Cada uma destas frases mereceria só por si uma profunda
reflexão. Juntas espelham de forma sentida o conceito de livre exame que a ULB
tanto preza: a valorização da liberdade individual diante do dogma, que pode
ser externo ou estar ancorado dentro de nós; o apreço pela dúvida e pelo debate
como motores do pensamento livre; a consciência que devemos ter da nossa
falibilidade; a noção de que só sociedades livres feitas de pessoas livres
podem verdadeiramente prosperar. Reflectindo sobre elas, comparando a nossa
realidade com a ética que delas emana, poderemos medir quão forte ou verdadeira
é a nossa liberdade, individual ou colectiva, que desajeitadamente tendemos a
pensar que é sempre muita.
Ao compilar estas
frases e as pôr em lugar de destaque no seu curso de física, o Prof. Haelterman
não enquadra meramente o seu ensino na linha filosófica da escola. Mostra que
tal como a ciência não é o que é sem a sua história, a universidade não é o que
é sem a sua memória. Ao relembrar aqueles nomes e aqueles propósitos, de
fundadores, de professores, de alunos da ULB, o Prof. Haelterman, numa
comovente lição, mostra que quem ensina e aprende na ULB pertence a uma
construção colectiva e logo faz recair sobre os seus pupilos a pesada mas estimulante
responsabilidade de honrar uma tradição e de continuar uma trajectória, não
sendo obrigatoriamente os melhores, mas sendo pelo menos tão livres.

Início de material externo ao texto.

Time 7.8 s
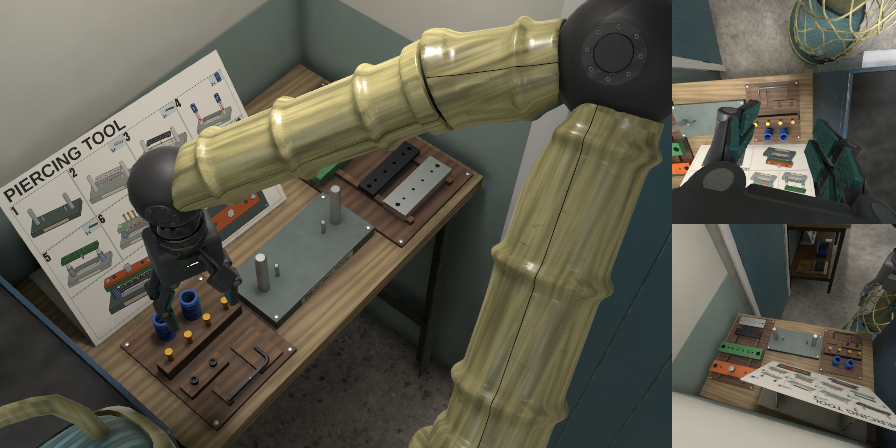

Quando comecei a ler as sebentas do Prof. Haelterman, pensei
que iria reavivar o meu conhecimento sobre ciclos termodinâmicos e fenómenos de
ressonância. Afinal, foram mais conceitos básicos da cadeira de Liberdade I que
me vieram a memória: que não há conhecimento sem liberdade nem liberdade sem
conhecimento, que a dúvida é mais fértil do que a certeza e que a liberdade é
trabalho para uma vida inteira. Tendemos a esquecer estes fundamentais,
distraídos que estamos com as torrentes de lodo que jorram do ecrã da televisão
ou com o vácuo que reina nos corredores dos centros comerciais e nas cabeças
que por detrás de um “nickname” insultam o próximo na “internet”.
Como nota final: tendemos hoje a ver como estranhas pessoas
como o Prof. Haelterman, que investigam física e recuperam frases libertárias
de homens de séculos passados, apodando-as de “nerds” e outros títulos de pouco
gosto e menor senso. Mas são pessoas normalíssimas, iguais a qualquer um, que
simplesmente optaram por não abdicar de partes importantes do que a condição
humana tem para nos oferecer. O Professor Marc Haelterman é admirado e estimado
pelos seus alunos, tem um sentido de humor notável que transparece nas suas
folhas, bebe copos e pode ser visto a dançar o “I’m bad” do Michael Jackson no
vídeo abaixo do Youtube. Parece de facto livre.